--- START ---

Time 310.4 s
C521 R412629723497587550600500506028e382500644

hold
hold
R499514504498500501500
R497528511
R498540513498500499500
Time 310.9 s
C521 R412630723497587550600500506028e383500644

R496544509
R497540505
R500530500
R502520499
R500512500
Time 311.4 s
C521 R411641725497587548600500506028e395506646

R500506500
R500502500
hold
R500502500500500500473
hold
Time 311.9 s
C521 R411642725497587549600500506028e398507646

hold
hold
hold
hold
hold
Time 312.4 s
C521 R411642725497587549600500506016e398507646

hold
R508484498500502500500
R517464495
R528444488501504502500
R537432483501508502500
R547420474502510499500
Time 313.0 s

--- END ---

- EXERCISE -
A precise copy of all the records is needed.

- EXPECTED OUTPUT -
Time 310.4 s
C521 R412629723497587550600500506028e382500644

hold
hold
R499514504498500501500
R497528511
R498540513498500499500
Time 310.9 s
C521 R412630723497587550600500506028e383500644

R496544509
R497540505
R500530500
R502520499
R500512500
Time 311.4 s
C521 R411641725497587548600500506028e395506646

R500506500
R500502500
hold
R500502500500500500473
hold
Time 311.9 s
C521 R411642725497587549600500506028e398507646

hold
hold
hold
hold
hold
Time 312.4 s
C521 R411642725497587549600500506016e398507646

hold
R508484498500502500500
R517464495
R528444488501504502500
R537432483501508502500
R547420474502510499500
Time 313.0 s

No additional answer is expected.